Tight credit and dwindling savings have kept the property markets in Serbia, Croatia and Montenegro in a slump, according to a report in the Southeast European Times.
It reports that in Serbia, buying an apartment is still not possible for most locals, most of whom earn an average monthly salary of €400 and are unable to find a bank willing to loan a mortgage.
‘It is because of the obscene price per square meter’, the Association of Serbian Banks general secretary Veroljub Dugalic reportedly said.
Per square meter, the average cost of an apartment in Belgrade is reported to be €2,000 so a 70sqm apartment currently costs more than 25 times the local annual salary!
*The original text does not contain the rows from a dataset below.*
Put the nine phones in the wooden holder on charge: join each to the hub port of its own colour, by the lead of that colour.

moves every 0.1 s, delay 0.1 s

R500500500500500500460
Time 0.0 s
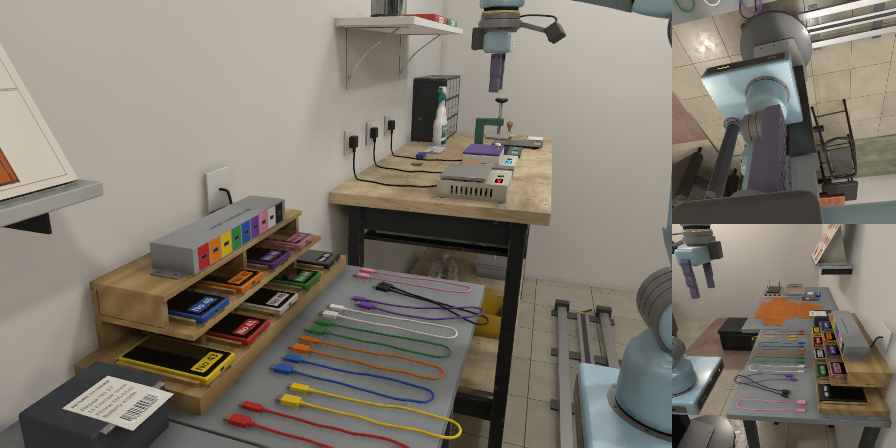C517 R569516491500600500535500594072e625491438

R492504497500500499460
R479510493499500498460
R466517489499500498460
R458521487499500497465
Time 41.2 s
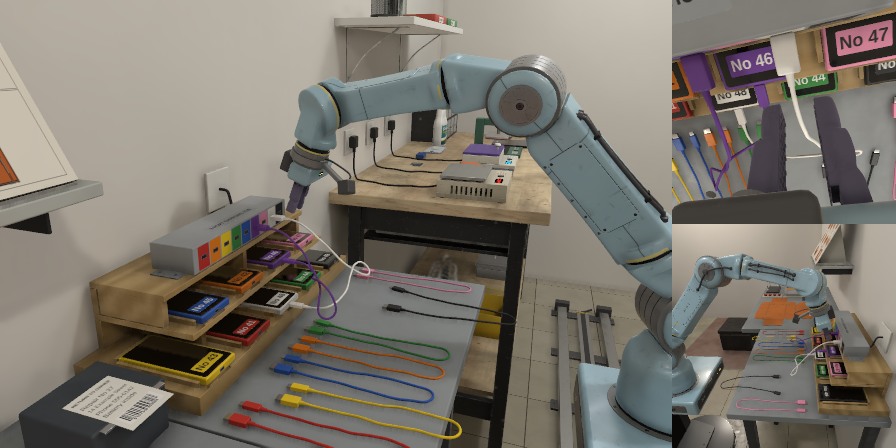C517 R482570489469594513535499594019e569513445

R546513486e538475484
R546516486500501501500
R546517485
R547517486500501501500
Comparisons show that in Zagreb (Croatia), the average salary requires a potential homeowner to work ten years to buy an apartment of 60sqm, while in Serbia, that same person would take 20 years.
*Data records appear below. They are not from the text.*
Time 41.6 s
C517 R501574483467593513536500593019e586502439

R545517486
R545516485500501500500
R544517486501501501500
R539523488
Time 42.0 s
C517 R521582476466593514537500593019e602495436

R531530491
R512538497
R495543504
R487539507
Apartment sales are down in Croatia also but for a different reason, massive oversupply. Nearly 50,000 dwellings have been built but there are currently no customers and prices have fallen by more than 15%. They are expected to fall further over the next five years and at the moment, the price per square meter in Zagreb has dropped from €2,050 to €1,750.
In Montenegro, apartment sales are virtually flat. Prices are down by up to 30%, compared to the ‘golden’ year of 2007, when a wave of Russian buyers swooped in. Five years later, there are no more foreign buyers, and for locals, the prices are too high.
The number of new apartments sold is down by more than 60%. Buyers simply don’t have the money, even for an average price of €1,200sqm.